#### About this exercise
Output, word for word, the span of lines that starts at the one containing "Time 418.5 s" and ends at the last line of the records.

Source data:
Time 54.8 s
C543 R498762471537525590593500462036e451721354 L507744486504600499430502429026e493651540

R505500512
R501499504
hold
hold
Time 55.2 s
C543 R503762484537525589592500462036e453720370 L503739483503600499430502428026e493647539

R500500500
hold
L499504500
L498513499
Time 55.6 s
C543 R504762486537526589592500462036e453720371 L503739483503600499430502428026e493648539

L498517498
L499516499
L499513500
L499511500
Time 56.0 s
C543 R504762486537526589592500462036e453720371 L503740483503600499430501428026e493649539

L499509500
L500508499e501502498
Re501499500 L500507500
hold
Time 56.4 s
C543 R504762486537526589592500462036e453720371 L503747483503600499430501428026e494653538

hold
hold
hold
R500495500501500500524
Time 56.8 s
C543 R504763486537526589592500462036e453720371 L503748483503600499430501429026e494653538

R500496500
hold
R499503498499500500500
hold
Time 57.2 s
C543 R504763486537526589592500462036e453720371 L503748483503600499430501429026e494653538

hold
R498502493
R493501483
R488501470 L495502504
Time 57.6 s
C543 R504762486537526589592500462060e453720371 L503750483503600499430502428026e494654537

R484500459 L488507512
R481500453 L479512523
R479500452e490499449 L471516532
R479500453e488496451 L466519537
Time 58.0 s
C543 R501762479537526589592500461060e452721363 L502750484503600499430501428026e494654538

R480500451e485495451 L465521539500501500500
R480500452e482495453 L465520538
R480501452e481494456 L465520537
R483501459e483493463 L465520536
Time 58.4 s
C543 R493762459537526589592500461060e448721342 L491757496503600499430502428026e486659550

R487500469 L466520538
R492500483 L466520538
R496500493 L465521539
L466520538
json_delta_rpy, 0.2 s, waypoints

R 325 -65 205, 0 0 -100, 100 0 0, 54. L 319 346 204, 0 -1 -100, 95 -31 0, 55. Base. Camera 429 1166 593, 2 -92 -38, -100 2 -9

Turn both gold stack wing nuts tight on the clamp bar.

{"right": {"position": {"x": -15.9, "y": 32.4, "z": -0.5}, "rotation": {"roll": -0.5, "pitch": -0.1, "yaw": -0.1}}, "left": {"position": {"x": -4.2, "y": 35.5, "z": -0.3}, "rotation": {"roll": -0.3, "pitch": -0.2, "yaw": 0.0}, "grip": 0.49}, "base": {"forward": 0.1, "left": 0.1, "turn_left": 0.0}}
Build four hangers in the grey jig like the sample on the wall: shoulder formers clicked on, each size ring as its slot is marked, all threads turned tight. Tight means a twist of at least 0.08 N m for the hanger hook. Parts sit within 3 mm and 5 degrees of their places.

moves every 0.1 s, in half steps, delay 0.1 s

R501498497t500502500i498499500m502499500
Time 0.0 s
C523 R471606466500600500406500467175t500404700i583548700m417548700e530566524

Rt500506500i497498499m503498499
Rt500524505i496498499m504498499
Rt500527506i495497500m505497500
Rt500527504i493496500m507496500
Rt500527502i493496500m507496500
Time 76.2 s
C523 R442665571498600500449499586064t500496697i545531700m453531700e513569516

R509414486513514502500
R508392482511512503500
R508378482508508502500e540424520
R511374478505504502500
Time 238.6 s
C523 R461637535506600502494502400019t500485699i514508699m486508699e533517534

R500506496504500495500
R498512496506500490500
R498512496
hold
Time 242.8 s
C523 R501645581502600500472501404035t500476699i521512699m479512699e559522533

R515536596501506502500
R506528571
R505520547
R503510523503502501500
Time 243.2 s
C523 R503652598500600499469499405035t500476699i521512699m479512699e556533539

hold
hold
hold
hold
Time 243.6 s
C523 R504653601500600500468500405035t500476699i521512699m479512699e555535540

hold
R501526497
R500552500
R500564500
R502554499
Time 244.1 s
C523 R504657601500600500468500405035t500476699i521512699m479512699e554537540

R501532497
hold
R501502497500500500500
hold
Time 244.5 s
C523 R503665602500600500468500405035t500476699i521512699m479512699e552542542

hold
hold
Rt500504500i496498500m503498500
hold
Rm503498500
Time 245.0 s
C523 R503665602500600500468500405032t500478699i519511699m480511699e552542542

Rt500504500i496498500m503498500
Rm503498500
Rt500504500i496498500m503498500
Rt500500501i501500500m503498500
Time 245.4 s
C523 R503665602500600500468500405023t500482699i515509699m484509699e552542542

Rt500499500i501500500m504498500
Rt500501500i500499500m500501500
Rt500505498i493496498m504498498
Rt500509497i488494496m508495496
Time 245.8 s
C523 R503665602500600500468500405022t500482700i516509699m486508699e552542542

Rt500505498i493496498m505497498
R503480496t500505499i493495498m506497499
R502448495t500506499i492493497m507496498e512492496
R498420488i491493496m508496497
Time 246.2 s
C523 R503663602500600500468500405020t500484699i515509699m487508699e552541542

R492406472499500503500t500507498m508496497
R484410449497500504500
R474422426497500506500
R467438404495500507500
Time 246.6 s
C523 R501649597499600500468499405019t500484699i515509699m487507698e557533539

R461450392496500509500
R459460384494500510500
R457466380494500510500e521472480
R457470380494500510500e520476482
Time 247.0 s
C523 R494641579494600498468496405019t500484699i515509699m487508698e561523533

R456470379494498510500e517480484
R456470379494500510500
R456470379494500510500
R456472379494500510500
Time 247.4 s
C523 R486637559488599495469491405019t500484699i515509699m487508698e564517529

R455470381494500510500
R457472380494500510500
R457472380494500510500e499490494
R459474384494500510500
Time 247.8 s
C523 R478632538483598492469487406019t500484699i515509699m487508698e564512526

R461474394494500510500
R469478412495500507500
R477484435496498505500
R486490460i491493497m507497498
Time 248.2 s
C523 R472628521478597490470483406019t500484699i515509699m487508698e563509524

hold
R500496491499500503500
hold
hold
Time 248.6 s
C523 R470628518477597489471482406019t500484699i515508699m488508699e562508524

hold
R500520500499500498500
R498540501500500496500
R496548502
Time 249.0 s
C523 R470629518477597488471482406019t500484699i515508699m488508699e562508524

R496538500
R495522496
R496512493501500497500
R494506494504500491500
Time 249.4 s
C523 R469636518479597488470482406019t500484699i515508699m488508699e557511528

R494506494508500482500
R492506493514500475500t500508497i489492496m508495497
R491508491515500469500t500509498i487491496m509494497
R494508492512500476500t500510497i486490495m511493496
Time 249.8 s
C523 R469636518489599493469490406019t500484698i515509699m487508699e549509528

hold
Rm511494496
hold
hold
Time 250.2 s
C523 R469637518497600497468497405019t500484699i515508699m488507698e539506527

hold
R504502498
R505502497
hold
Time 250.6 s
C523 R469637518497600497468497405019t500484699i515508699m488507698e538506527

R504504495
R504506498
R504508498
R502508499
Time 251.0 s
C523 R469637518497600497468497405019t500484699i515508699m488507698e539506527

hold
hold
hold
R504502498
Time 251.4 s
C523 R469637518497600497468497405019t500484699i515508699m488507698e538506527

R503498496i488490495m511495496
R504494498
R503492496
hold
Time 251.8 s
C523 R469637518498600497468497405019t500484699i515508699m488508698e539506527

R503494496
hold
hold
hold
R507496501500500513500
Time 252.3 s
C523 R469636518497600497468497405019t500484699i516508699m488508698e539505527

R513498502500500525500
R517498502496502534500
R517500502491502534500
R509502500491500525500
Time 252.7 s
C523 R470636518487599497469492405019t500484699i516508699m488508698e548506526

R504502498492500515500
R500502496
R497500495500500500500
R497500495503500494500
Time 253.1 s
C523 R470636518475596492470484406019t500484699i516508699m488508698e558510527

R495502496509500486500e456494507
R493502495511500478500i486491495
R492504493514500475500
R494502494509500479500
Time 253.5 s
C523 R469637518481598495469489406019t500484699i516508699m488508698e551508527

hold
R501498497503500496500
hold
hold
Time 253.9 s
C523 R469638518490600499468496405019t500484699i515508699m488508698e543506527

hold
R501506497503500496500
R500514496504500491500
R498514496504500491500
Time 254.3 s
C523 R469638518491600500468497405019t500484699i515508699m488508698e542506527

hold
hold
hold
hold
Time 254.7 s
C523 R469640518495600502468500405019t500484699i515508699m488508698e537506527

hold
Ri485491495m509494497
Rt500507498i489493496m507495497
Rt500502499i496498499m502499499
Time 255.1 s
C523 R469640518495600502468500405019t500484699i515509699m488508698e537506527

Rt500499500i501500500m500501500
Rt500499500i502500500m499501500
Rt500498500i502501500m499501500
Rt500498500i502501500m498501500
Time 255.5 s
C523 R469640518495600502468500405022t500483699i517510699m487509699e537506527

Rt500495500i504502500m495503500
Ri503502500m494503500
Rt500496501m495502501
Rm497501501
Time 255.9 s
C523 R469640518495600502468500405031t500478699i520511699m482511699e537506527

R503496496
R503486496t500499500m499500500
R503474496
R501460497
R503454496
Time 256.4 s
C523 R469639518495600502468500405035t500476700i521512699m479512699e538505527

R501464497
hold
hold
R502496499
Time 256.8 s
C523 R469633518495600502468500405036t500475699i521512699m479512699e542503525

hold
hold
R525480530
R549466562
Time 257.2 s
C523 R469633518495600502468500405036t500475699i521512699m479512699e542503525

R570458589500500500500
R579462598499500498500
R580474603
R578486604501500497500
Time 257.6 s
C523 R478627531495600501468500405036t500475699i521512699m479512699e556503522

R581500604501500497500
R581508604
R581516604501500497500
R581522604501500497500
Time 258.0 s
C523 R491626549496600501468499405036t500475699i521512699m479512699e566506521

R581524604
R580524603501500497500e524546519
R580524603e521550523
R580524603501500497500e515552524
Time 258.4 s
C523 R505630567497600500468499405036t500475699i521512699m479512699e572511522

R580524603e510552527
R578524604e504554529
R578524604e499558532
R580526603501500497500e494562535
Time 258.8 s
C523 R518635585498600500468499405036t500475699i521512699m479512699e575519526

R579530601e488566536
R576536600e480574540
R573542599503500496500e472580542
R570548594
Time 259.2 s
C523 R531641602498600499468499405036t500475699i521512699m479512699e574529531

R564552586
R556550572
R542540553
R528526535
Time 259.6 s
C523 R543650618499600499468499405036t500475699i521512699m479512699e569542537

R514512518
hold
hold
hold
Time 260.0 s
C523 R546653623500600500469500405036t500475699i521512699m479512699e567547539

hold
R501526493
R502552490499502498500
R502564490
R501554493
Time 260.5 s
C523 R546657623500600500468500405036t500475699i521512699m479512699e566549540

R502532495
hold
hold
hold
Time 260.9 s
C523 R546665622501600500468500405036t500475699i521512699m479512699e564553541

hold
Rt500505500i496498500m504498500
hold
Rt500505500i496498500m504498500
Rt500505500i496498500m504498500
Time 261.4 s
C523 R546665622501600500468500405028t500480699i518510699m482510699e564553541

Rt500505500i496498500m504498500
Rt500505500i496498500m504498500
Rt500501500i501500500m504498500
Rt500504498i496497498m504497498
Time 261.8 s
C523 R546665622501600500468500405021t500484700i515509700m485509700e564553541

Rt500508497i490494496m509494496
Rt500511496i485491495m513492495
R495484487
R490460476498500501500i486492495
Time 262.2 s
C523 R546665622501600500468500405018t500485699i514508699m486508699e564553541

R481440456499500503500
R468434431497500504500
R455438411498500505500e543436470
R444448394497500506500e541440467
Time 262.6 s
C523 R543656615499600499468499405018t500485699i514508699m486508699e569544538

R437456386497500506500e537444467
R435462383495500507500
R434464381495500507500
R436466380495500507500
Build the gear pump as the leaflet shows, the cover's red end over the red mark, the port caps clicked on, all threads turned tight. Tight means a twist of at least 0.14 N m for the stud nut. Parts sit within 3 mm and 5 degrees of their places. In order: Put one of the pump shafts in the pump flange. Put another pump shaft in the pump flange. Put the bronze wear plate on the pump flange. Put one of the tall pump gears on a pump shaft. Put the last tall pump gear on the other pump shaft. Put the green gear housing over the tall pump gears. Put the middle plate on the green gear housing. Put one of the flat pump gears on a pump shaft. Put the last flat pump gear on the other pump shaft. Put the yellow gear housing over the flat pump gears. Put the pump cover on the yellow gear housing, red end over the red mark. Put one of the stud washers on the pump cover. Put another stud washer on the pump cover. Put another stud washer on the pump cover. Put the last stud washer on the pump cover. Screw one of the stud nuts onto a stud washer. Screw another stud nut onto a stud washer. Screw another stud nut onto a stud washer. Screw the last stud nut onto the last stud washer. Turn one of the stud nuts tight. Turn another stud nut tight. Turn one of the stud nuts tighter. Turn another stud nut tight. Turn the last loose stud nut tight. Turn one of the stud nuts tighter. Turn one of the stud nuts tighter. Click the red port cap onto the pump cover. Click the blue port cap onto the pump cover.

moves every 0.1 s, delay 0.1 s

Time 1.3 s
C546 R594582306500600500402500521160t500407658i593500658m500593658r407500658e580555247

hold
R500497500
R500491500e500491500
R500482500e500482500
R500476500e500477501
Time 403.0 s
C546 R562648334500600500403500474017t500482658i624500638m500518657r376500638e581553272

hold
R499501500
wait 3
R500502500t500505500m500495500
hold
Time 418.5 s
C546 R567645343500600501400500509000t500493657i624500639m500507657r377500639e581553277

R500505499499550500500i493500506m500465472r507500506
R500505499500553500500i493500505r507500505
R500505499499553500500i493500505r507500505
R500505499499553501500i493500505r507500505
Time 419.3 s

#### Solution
Time 418.5 s
C546 R567645343500600501400500509000t500493657i624500639m500507657r377500639e581553277

R500505499499550500500i493500506m500465472r507500506
R500505499500553500500i493500505r507500505
R500505499499553500500i493500505r507500505
R500505499499553501500i493500505r507500505
Time 419.3 s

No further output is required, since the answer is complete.